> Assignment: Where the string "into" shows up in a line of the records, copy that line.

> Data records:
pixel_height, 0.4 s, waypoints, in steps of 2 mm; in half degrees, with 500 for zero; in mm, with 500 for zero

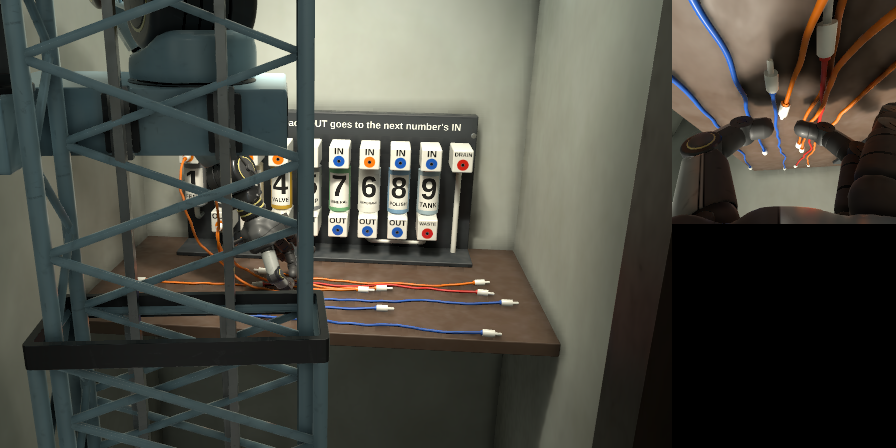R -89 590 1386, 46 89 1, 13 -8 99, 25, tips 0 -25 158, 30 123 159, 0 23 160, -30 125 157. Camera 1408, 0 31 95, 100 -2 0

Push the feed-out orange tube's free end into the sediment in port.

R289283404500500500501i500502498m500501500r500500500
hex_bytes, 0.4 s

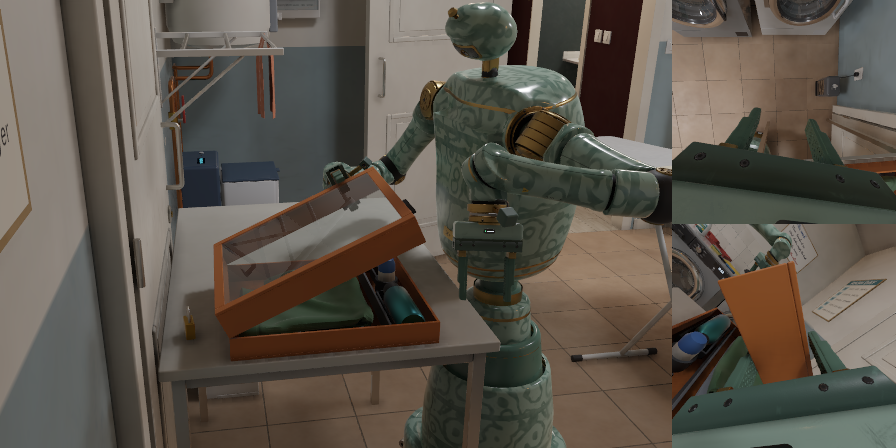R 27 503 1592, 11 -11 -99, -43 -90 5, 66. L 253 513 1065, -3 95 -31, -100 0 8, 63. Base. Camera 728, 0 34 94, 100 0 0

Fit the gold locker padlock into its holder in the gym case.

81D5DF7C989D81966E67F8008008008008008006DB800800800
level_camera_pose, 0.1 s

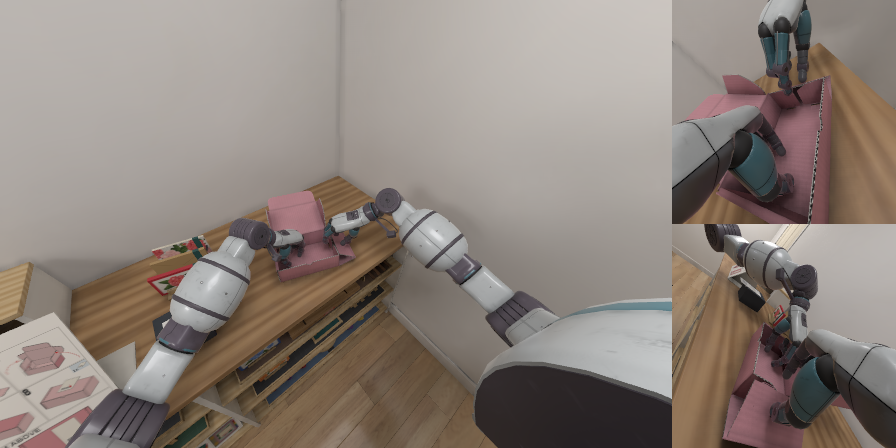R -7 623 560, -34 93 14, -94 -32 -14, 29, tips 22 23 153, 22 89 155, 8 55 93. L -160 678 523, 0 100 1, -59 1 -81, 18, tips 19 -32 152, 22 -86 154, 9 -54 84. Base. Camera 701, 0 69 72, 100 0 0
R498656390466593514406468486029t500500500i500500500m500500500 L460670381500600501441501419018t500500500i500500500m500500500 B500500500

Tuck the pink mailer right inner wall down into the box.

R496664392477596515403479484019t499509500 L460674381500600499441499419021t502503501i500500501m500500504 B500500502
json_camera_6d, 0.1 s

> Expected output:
Push the feed-out orange tube's free end into the sediment in port.
Fit the gold locker padlock into its holder in the gym case.
Tuck the pink mailer right inner wall down into the box.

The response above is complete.